Featured Post

Applying Email Validation to a JavaFX TextField Using Binding

This example uses the same controller as in a previous post but adds a use case to support email validation.  A Commons Validator object is ...

Monday, March 24, 2014

Collaborating on Talend Open Studio Routines: Part 4 - Assembly

Pulling Routine code development out of Talend Open Studio means that you can enlist supporting technologies like Git and Maven to foster collaboration.  This post describes how to assemble Java source into a zip file that can be imported into Talend Open Studio.
Team-based development requires a source code control management capability that isn't provided within Talend Open Studio (TOS).  However, to factor out the source code that makes up a TOS Routine means that some other technology is required to build the code; this building is normally done within TOS starting with the Create Routine command.  In my Routine development, I use the Maven build tool to compile the TOS Routine into .class files.
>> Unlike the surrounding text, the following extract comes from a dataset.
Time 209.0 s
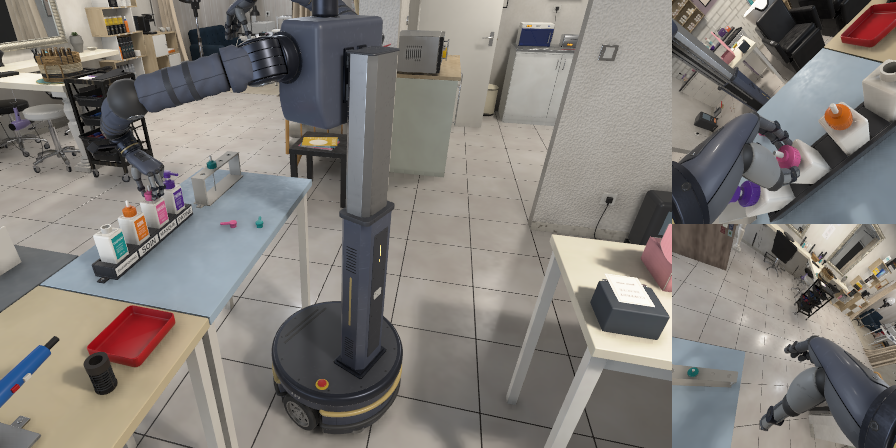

I also use Maven to package the compiled product along with library dependencies (JARs) and TOS metadata (talend.project, .properties files) into a zip file for distributing to users.  Maven has great out-of-the-box functionality for creating well-known artifacts like library JARs or web application WARs, but requires customization for artifacts like a TOS Routine zip file.

Assembly Plugin

Out-of-the-box, Maven will produce a JAR file based on a set of .java source files with very little pom.xml file configuration besides the project identification.  Code in src/main/java is compiled and zipped, producing a JAR based on the name of the project.  If you want to produce something that deviates from the standard JAR format, say you want to include third-party dependencies or modify the file hierarchy in the JAR file, you can use a Maven extension called a Plugin, the Assembly Plugin in particular.

In the TOS Routine that I maintain, BRules, I produce a JAR which makes BRules able to be used in any Java project.  However, to import this into TOS, the format has to change.  For example, the file BRules.java is located under the TALENDPROJECT/code/routines folder and is named "BRules_1.6.item" where 1.6 is the version of the Routine.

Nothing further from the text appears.